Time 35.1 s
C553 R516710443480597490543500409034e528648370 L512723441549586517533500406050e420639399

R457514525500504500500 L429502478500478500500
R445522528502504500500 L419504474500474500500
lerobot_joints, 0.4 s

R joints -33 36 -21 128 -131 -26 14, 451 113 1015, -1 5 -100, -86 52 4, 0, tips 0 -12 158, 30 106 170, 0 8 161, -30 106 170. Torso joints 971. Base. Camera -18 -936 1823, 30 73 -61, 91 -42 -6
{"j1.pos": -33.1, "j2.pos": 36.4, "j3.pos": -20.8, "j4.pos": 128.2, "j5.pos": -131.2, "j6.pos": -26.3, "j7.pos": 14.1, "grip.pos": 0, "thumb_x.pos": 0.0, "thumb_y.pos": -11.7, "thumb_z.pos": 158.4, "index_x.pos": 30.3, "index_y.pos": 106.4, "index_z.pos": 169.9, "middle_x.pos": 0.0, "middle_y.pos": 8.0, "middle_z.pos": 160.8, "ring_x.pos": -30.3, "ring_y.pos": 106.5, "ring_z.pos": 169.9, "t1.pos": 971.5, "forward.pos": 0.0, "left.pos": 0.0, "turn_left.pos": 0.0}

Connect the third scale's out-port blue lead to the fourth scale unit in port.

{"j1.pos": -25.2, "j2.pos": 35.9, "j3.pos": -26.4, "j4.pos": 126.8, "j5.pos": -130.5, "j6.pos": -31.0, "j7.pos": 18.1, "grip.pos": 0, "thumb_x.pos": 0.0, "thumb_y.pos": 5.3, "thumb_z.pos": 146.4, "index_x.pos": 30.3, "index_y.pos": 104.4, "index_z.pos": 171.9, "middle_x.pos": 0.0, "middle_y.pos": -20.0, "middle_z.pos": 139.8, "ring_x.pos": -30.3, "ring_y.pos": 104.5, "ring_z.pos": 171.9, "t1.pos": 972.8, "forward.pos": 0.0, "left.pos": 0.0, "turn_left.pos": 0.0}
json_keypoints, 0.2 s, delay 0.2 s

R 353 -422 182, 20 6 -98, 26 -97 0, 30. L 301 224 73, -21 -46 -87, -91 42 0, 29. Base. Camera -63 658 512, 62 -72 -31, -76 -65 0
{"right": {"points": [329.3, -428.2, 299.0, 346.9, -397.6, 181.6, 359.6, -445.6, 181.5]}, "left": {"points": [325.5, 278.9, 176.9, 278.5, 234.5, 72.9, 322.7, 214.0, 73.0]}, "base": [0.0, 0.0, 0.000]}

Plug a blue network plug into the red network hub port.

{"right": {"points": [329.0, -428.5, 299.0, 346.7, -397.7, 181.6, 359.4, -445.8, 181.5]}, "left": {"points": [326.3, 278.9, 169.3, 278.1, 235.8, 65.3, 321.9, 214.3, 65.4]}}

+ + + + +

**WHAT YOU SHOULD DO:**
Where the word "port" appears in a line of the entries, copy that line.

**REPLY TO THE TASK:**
Connect the third scale's out-port blue lead to the fourth scale unit in port.
Plug a blue network plug into the red network hub port.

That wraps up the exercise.